Так как возражать я не собирался и вообще оставался довольно спокойным, то и реб Бер скоро успокоился. Пожевав старчески губы, он глубоко вздохнул и принялся за третий стакан чаю. Кончив его, он поднялся.
— Ну, большое вам спасибо за чай!..
Вдруг по лицу его разлилась широкая улыбка, и он заговорил с чисто детской наивностью, мигая беспомощно глазами:
— Хе-хе-хе, скажу вам истинную правду. Я таки очень хотел чаю. Хася ушла и забыла оставить мне сахару…
Я решил пойти в ближайшую субботу в синагогу, послушать дебаты «руссов» и «турок», посмотреть «войну Гога и Магога» в стенах молитвенного дома. Но идти в синагогу к утренней молитве я, признаюсь, не решался: я знал, что сделаюсь объектом самого назойливого наблюдения. Шутка ли: учитель, да еще бритый и никогда не посещавший синагоги, и вдруг явился. Конечно, это неспроста! Может быть — «баал-тшува»[6]. Такие случаи, слава Б-гу, бывали!.. Но если я «баал-тшува», тогда я получаю уже особенный интерес, тогда уже недостаточно смотреть на меня прямо — тогда любопытно посмотреть на меня сбоку, заглянуть мне в лицо снизу вверх, мимоходом посмотреть, нет ли при мне часов, а кстати, и какая у меня цепочка, — и, наконец, тотчас, тут же громким шепотом поделиться своими наблюдениями с соседом, указывая на меня пальцем. Все это делается очень наивно и незлобиво, но быть в течение нескольких часов объектом подобного любопытства не особенно приятно. Пошел я поэтому в синагогу не к утренней, а к вечерней молитве, надеясь в сумерках остаться незамеченным. К тому же, вечернее время между молитвами «Минха» и «Маарив», обещало и больше дебатов.
Синагога помещалась в большом, довольно высоком доме в одну комнату. Посредине, под медной люстрой в несколько десятков свечей, стоял большой, несколько покатый стол, покрытый синей скатертью. У восточной стены стоял завешанный кивот со Свитками Завета, возле него — амвон. У противоположной стены — шкаф с книгами. Вдоль стен тянулись лакированные скамьи со спинками. У дверей стояли ведро воды, таз, кружки и висело мокрое грязное полотенце. Приходящие торопливо обливали водой концы пальцев, нисколько не заботясь о том, стечет ли вода в таз или на пол. Благодаря этому вокруг таза на полу стояла большая, очевидно никогда не просыхающая, лужа.

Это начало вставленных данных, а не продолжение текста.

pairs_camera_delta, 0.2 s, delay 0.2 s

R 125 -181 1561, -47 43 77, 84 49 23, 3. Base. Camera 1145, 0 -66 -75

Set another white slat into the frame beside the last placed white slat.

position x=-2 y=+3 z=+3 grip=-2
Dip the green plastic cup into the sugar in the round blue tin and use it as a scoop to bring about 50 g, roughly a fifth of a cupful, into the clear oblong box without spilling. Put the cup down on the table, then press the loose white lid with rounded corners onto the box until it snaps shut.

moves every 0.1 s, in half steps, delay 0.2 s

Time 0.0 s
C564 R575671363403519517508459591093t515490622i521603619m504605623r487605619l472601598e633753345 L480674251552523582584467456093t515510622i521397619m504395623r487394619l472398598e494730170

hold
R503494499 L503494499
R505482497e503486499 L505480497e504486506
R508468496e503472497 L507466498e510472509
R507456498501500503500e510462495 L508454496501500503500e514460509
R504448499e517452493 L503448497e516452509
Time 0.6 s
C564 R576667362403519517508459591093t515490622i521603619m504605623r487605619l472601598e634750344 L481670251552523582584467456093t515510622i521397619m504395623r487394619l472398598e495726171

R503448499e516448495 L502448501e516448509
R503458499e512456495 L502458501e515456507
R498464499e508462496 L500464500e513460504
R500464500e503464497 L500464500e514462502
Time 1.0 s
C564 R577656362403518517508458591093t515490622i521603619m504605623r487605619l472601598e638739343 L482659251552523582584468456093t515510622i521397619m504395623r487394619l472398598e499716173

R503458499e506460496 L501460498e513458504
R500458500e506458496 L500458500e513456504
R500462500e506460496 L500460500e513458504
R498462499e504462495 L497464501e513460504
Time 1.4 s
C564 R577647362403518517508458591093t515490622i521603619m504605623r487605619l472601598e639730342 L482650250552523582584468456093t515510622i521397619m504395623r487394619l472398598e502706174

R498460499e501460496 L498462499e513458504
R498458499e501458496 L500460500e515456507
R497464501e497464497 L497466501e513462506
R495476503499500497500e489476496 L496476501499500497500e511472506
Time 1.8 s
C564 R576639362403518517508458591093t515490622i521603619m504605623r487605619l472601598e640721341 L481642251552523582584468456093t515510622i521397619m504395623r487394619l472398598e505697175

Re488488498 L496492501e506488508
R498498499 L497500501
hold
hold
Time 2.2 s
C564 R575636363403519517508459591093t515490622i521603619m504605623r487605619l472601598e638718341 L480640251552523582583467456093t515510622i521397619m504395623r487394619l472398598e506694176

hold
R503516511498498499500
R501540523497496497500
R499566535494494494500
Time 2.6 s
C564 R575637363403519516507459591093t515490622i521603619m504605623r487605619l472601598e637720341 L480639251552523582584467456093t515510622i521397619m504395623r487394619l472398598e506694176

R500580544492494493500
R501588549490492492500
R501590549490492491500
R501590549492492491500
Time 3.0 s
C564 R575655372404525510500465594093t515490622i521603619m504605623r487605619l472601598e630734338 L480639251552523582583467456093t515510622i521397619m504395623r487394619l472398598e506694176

Когда я пришел, шла молитва «Минха» и читалось «Шмонэ-эсрэ». Незамеченный никем, уселся я за шкафом с книгами.
Спускались сумерки. В синагоге стоял туманный полумрак, скрадывавший очертания предметов, придавая им некоторую фантастичность. Общий шепот молитвы походил на таинственное журчанье ручья… И вот под эти-то неясные, неуловимые звуки, в моей памяти сразу воскресли старые, давно забытые картины далекого детства.
Вспомнилась мне маленькая синагога, которую я посещал в детстве, вспомнилось и «бейн Минха л’Маарив».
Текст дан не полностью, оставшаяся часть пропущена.